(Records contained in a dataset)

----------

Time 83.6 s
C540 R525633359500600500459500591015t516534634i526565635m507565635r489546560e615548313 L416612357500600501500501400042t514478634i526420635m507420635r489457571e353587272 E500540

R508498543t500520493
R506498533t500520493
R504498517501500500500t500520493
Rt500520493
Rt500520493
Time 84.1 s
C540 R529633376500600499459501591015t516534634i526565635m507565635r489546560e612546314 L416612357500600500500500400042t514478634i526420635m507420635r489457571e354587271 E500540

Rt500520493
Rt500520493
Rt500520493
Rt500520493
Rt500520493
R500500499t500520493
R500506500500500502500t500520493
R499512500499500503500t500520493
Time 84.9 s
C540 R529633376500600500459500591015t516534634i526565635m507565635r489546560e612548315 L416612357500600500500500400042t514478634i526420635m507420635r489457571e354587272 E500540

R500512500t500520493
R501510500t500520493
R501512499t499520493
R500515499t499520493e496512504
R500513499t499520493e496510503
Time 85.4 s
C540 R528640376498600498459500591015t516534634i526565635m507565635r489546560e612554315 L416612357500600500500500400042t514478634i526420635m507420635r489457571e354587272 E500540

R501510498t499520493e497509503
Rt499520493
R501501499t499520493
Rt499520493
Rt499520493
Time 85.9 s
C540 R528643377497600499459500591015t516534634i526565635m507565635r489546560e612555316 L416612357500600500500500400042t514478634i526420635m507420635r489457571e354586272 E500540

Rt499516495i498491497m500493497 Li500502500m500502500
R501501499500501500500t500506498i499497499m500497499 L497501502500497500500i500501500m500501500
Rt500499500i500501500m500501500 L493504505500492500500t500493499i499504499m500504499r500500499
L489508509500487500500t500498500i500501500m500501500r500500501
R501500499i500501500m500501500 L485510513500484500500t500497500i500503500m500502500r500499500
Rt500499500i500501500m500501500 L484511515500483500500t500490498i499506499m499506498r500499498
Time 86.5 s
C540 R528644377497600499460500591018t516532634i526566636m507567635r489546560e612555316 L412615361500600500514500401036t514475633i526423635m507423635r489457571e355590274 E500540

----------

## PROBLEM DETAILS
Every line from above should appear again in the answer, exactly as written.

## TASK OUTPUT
Time 83.6 s
C540 R525633359500600500459500591015t516534634i526565635m507565635r489546560e615548313 L416612357500600501500501400042t514478634i526420635m507420635r489457571e353587272 E500540

R508498543t500520493
R506498533t500520493
R504498517501500500500t500520493
Rt500520493
Rt500520493
Time 84.1 s
C540 R529633376500600499459501591015t516534634i526565635m507565635r489546560e612546314 L416612357500600500500500400042t514478634i526420635m507420635r489457571e354587271 E500540

Rt500520493
Rt500520493
Rt500520493
Rt500520493
Rt500520493
R500500499t500520493
R500506500500500502500t500520493
R499512500499500503500t500520493
Time 84.9 s
C540 R529633376500600500459500591015t516534634i526565635m507565635r489546560e612548315 L416612357500600500500500400042t514478634i526420635m507420635r489457571e354587272 E500540

R500512500t500520493
R501510500t500520493
R501512499t499520493
R500515499t499520493e496512504
R500513499t499520493e496510503
Time 85.4 s
C540 R528640376498600498459500591015t516534634i526565635m507565635r489546560e612554315 L416612357500600500500500400042t514478634i526420635m507420635r489457571e354587272 E500540

R501510498t499520493e497509503
Rt499520493
R501501499t499520493
Rt499520493
Rt499520493
Time 85.9 s
C540 R528643377497600499459500591015t516534634i526565635m507565635r489546560e612555316 L416612357500600500500500400042t514478634i526420635m507420635r489457571e354586272 E500540

Rt499516495i498491497m500493497 Li500502500m500502500
R501501499500501500500t500506498i499497499m500497499 L497501502500497500500i500501500m500501500
Rt500499500i500501500m500501500 L493504505500492500500t500493499i499504499m500504499r500500499
L489508509500487500500t500498500i500501500m500501500r500500501
R501500499i500501500m500501500 L485510513500484500500t500497500i500503500m500502500r500499500
Rt500499500i500501500m500501500 L484511515500483500500t500490498i499506499m499506498r500499498
Time 86.5 s
C540 R528644377497600499460500591018t516532634i526566636m507567635r489546560e612555316 L412615361500600500514500401036t514475633i526423635m507423635r489457571e355590274 E500540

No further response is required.